I agree with you! It's not always a bad "sensor" when a code comes up, as some uneducated part slingers would tend to always elude to. As for this "paperclip test"...wow, I gotta go back to kindergarden to remember all the fun uses for these things. Unfortunately, this is NOT one of them. Using a paper clip on any 'temperature sensor override test' will produce NOTHING but an error code and make you waste money in the wrong places. Temperature sensors are actually thermistors and work because of resistance. As heat is applied to the sensor, it's inline output resistance will -usually- go down (voltage too high), as it cools the resistance will go up (voltage too low). Applying a piece of metal or paperclip to the end of the sensor plug will do NOTHING but produce a voltage too high code (zero resistance). It is NOT and on/off switch. This will never help you when diagnosing a sensor, as any knowledgeable mechanic would tell you. There is a couple ways to check sensors...the easiest for a 'back yard mechanic' would require the need for an ohmeter and check the resistance of the output prongs at differrent immersion temperatures, but it's an involved process, which requires you getting under a running car, or you can try it on your kitchen stove for a not so accurate result but may let you know if your sensor is at least working somewhat. Towncarlover, if your interested in learning about them let me know and I'll give you a bit of info.

If the test doesn't work for a sensor that measures resistance, than why the hell does it work for an a/c pressure switch? too much pressure = system damage and the compressor will not operate, too little pressure = the same. paperclip it and guess what? IT WORKS.

Resistors have tolerances of +/- 5% and still offer resistance when bad, yes you will have a check engine light on for the circuit fault, but the shifting characteristics of the transmission will not be influenced by the readings of the sensor. You can use heat to test the sensor, however doing it on a stove will ruin it since it wasn't designed for temps above a couple hundred degrees. The other downside to removing it to test is having to drain transmission fluid. Its up to you how big a process you want to make finding out whether the sensor is bad or not.

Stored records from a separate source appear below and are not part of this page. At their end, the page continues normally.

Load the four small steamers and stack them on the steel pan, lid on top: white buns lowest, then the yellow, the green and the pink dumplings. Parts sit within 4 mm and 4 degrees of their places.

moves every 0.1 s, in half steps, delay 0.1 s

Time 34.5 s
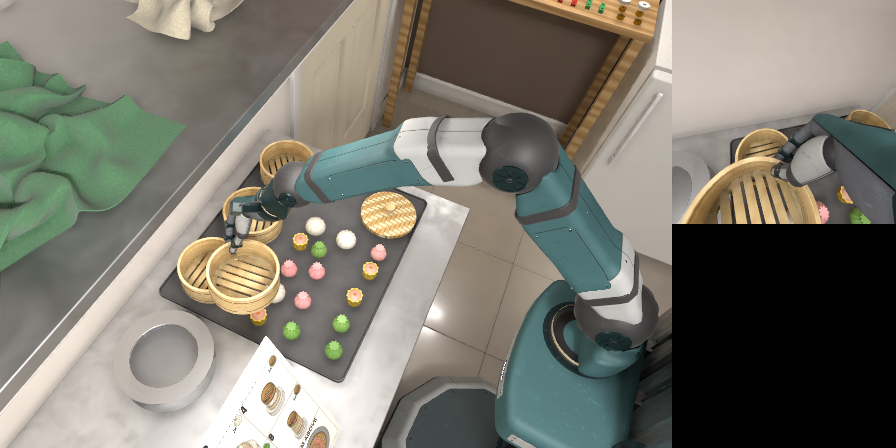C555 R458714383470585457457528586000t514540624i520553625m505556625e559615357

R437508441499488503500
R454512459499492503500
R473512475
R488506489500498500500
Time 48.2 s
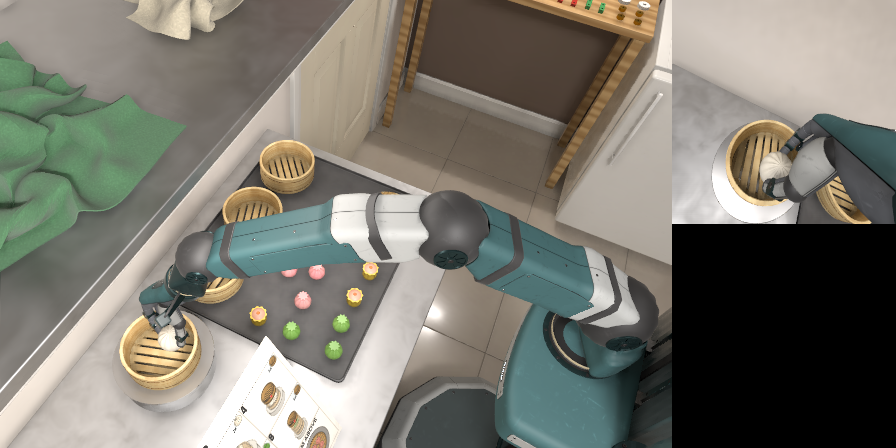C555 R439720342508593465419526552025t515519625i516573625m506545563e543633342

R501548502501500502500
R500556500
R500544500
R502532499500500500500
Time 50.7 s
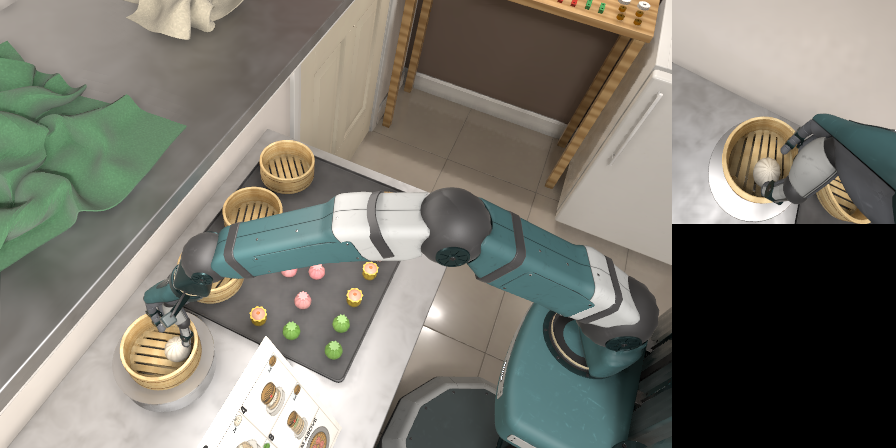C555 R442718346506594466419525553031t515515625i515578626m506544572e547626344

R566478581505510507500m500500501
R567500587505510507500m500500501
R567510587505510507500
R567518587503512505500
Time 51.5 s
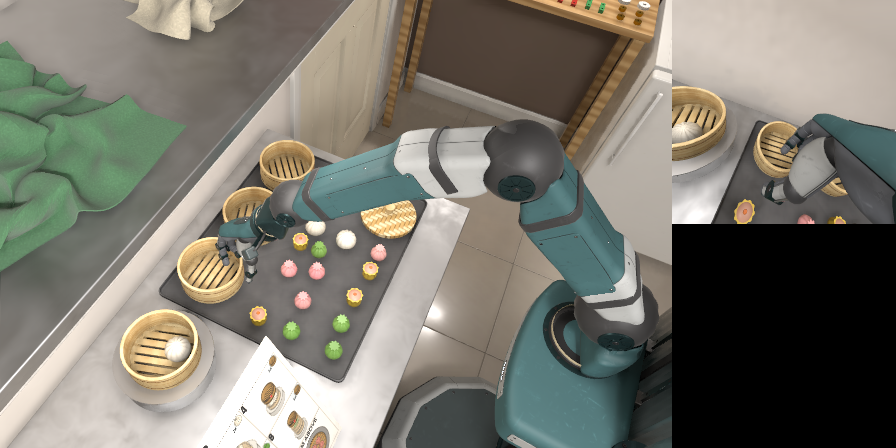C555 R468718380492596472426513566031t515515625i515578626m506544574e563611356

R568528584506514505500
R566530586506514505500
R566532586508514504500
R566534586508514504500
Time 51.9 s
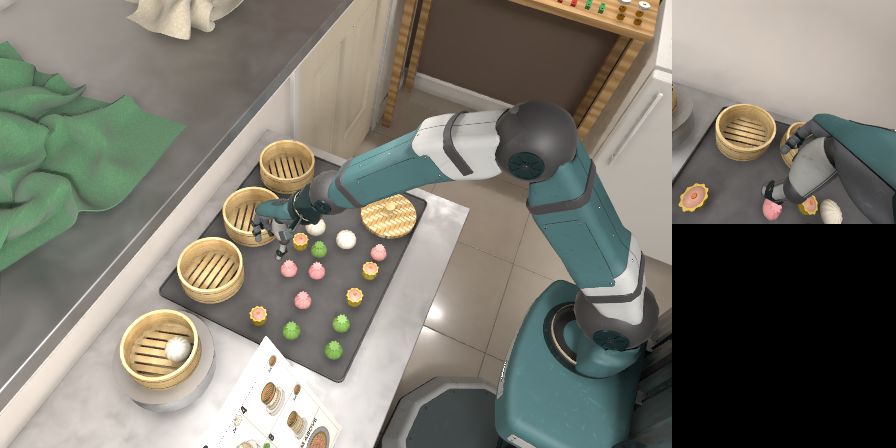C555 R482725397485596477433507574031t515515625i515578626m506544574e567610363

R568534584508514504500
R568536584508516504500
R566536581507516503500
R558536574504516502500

LETS SEE WHAT THE SERVICE PROCEDURE IS FOR TROUBLESHOOTING? DTCs 56 and 636 Possible causes: o Fluid levels not to specification. o Damaged TFT sensor. o Open harness circuit(s). o Damaged Powertrain Control Module (PCM). * Key off. * Disconnect transmission connector at TFT sensor. Inspect for damaged or pushed out pins, corrosion, loose wires, etc. Service as necessary. * Insert a jumper wire from the TFT circuit to SIG RTN circuit at transmission vehicle harness connector. <---OMFG JUMPER! * Run Key On Engine Off Self-Test. * Is DTC 66 or 638 present? Note: Disregard any other DTC generated at this time. If no DTCs are generated (module not responding), go to TE12. DAMN DIDNT SAY REMOVE TFT AND PUT IT ON THE STOVETOP. GUESS THATS NOT A SERVICE PROCEDURE, EH?

Here's a pic of the connector to help you

85

Thank you again. You seem to have some sort of manual. Can you please tell me where on the transmission this sensor is located? And there is no reason to be rude to others trying to help. I do seem to be having the trouble more often now, and it mainly seems to have trouble going into overdrive. If I remember next time I go out I will drive it without overdrive on and see if it still has any issues, though if I get no check engine light or odd shifting, I'm not sure why that sensor would only affect one gear.

1 of 1 people found this helpful.

He's a poster who frequently posts on topics I post on in an effort to discredit what I say, and I in turn prove him wrong. Anyways, the sensor is located on the drivers side of the transmission. Its located towards the rear of the transmission, you will have to get underneath the car to access it. Follow he link and enlarge the photo and you will see what I mean. http://cgi.ebay.com/ebaymotors/94-95-Ford-Mustang-AODE-Automatic-Transmission-AOD-E-_W0QQcmdZViewItemQQhashZitem1c189b9b30QQitemZ120671935280QQptZMotorsQ5fCarQ5fTruckQ5fPartsQ5fAccessories

85

Thank you very much. I will check into it when I get a chance.